ADATime Tutorial
Our base evaluation framework is ADATime, which is a domain adaptation benchmarking framework for unsupervised domain adaptation, focussing on time-series data. It was developed by Ragab & Eldele et. al.. If you use ADATime please cite their paper.
Even though ADATime has been developed for time-series data and unsupervised domain adaptation, there are many ways it can be applied to further data types and domain adaptation scenarios. Moreover, its modular design enables the community to contribute to it easily, by adding available models, algorithms and datasets.
Within ADATimes terminology, a dataset refers to a dataset, which consists of multiple domains. However the domains of one dataset, should have the same input channels and the same labels. A model consists of a Backbone Network and a classifier network. Both the Backbone and Classifier Network are adapted by the domain adaptation algorithm. The output of the Backbone Network is fed to the Classiifer Network, which is a final layer that outputs the classification of the network. The Classifier Network is specific to the dataset. The Backbone Network is viewed as a feature extractor. Finally ADATime has algorithms, which are performing the domain adaptation training strategy. These algorithms typically have a specific loss function. They may also add special layers during the training process.

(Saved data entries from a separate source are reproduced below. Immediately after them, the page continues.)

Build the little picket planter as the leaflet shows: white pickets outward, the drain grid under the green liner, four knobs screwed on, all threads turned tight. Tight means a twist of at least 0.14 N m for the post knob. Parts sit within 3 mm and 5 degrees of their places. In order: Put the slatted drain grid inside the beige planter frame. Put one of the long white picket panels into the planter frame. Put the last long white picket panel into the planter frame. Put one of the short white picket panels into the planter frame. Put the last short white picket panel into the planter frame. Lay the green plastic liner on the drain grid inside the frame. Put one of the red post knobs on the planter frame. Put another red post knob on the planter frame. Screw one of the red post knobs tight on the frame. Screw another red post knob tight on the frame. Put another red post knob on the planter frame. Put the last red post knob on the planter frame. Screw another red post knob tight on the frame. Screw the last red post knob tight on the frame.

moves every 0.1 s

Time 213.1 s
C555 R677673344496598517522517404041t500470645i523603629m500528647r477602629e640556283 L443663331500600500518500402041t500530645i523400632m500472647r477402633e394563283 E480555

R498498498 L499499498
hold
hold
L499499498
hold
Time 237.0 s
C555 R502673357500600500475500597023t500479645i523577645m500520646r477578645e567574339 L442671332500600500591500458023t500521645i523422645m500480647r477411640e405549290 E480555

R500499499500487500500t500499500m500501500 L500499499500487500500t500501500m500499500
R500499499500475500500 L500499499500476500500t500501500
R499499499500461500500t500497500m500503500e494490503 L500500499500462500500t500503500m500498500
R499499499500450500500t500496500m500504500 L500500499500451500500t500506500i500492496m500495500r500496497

ADATime does not only support evaluation, based on the average performance over all evaluated scenarios, but also hyper parameter tuning with WandB based on risk scores.
Since ADATime was developed to benchmark domain adaptation algorithms for time-series classification, the already provided datasets are time-series datasets. There are four datasets on activity recognition (UCIHAR, HHAR, WISDM, FD) and one on Sleep stage classification (Sleep-EDF).
To avoid running out of space for the repository, the data is not published within this repository, it can be downloaded from an external provider. All pre-processed datasets compatible with ADATime will be linked here.
Each of these datasets is partitioned into subdomains, in this specific case one domain contains the data of one subject. So the existing datasets enable you to benchmark in subject-to-subject adaptation scenarios.
You can configure time-series specific pre-processing, for now only standard normalization is provided. Feel free to extend these options.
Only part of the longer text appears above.